Have you noticed lately that several different cellular phone companies are running ads claiming to be America’s leading network? Have you wondered how they can all claim to be number one? One company claims to have the fewest dropped calls of any network. This sounds impressive until you begin to wonder how many calls actually connect in the first place. Companies can’t drop calls if they don’t complete them in the first place.
To understand and evaluate the wealth of information that advertising and press releases provide us, it is important to be an informed consumer. Knowing what questions to ask when reading claims in the media is crucial to becoming an active processor, rather than a passive absorber, of this information. To know what questions to ask, a basic understanding of statistics and research methodology is necessary. We attempt to provide some of that understanding in the BASIS every week. Although the research we review is important, the ability to understand and evaluate the research you come across in other settings is just as important.
I recently read a press release touting a technology able to identify players at risk for gambling problems “with a precision of more than 90%.” A very impressive claim at first glance. But let’s investigate this claim more thoroughly. What does 90% precision mean in this case? The study behind this claim is not publicly available – no surprise – so we have to speculate. Given what we know about gambling disorders and problems, it is interesting to explore what data could lead to such a claim.

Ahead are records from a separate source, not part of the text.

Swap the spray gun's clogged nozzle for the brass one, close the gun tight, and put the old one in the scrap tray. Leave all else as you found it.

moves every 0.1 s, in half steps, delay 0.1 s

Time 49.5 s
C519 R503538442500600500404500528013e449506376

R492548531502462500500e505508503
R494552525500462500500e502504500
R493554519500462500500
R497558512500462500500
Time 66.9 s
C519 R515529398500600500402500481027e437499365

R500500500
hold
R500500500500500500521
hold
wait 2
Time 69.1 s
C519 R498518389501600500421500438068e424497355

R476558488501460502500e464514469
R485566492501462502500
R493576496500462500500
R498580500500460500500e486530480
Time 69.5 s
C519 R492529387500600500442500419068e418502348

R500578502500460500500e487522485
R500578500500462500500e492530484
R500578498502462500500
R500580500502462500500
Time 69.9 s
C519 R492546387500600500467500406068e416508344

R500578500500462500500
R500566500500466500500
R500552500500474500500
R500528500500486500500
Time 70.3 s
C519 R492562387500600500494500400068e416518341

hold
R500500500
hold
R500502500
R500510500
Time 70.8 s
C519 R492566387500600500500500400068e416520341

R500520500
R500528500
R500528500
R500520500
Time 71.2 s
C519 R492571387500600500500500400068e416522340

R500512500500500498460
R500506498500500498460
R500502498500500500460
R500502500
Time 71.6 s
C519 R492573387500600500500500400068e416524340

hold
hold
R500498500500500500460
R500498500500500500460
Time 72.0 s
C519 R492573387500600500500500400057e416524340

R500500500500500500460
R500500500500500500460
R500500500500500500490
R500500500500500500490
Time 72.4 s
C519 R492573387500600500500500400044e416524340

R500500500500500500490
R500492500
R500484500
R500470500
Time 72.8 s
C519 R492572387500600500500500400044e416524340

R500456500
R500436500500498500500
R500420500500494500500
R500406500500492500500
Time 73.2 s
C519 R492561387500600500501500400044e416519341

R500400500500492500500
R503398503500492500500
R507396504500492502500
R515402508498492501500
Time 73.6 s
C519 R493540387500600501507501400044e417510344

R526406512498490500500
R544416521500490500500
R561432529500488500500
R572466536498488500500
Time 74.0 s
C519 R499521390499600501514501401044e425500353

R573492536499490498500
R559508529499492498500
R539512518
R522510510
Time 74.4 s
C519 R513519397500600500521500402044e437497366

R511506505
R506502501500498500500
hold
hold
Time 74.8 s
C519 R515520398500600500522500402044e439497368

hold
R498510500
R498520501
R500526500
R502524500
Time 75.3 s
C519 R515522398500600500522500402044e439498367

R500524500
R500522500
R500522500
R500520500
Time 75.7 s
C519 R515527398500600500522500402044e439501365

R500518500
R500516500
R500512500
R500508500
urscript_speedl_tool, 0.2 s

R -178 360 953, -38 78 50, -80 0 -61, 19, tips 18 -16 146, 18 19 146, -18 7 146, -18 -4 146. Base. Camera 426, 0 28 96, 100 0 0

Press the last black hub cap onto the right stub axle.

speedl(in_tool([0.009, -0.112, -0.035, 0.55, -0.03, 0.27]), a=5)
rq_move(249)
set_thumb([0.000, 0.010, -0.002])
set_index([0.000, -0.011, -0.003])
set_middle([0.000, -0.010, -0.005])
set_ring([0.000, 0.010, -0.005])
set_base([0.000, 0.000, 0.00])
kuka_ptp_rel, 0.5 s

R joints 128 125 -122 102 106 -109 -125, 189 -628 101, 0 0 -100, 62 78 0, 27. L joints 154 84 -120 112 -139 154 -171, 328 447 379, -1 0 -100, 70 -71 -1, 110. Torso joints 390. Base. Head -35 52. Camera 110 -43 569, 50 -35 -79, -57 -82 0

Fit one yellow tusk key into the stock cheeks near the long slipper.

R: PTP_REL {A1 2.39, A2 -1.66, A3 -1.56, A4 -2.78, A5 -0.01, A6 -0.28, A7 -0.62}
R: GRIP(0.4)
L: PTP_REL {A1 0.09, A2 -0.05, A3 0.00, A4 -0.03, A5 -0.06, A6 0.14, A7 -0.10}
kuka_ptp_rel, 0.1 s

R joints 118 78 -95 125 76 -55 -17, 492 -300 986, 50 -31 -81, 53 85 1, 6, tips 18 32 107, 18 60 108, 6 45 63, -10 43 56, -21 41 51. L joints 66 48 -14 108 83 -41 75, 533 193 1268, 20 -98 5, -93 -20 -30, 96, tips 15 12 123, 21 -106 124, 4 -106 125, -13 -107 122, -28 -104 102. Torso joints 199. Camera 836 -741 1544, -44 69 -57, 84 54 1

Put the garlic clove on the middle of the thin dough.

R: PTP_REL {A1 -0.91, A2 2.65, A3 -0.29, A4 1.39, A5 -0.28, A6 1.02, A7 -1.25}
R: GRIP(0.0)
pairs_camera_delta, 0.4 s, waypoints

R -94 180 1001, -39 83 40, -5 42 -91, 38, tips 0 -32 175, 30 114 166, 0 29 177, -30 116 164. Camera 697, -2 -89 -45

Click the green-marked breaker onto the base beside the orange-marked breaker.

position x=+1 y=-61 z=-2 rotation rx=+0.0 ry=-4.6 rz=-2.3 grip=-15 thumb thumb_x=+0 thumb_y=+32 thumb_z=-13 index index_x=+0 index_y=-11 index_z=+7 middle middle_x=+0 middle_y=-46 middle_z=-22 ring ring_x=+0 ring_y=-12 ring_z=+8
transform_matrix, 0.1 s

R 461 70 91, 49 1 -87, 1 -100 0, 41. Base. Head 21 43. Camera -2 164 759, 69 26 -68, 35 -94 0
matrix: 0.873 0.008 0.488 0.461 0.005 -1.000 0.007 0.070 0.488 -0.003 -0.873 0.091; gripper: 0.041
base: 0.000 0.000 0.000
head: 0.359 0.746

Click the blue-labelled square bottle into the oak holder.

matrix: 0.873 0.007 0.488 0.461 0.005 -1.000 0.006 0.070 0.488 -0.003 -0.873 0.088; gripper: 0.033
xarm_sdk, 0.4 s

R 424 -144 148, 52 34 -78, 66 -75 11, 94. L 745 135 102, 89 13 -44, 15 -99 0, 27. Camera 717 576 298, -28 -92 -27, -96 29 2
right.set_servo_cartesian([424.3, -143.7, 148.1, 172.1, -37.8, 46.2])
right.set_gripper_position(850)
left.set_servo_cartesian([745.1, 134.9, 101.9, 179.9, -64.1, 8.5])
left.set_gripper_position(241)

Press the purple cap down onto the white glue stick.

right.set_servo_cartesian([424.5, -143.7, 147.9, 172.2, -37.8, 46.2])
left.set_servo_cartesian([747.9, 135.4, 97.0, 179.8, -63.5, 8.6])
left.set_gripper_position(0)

Here is one way to achieve 90% precision:
In this example, there are 7 actual gamblers with problems, and 93 actual recreational gamblers without problems, represented by the columns. The rows represent how the given model (e.g., technology, diagnostic test, etc.) classifies those people. In this case, the predictive model correctly classifies 90% of the sample (i.e., the 87 who are both predicted and are actual recreational gamblers and the 3 who are both predicted and are actual gamblers with problems). This represents the 90% precision claim. However, disordered gambling is a “low” base rate event: less than 2% of the population typically qualifies as pathological gamblers and approximately 3-5% more as problem gamblers. As a result, most people classified by any model will fall into the recreational category, both in terms of their actual and predicted symptoms.
In the example, 93 do not have gambling problems, and the model correctly classifies 94% of those 93. (1) This relationship accounts for the bulk of the model’s classification accuracy. If instead, we consider the model’s capacity to accurately classify actual gamblers with problems, a different picture emerges. There are 7 actual gamblers with problems in the example. The model correctly classifies 3 of them: 43%. (2) Of the 9 people that the model classifies as gamblers with problems, only 33% are actual gamblers with problems. (3)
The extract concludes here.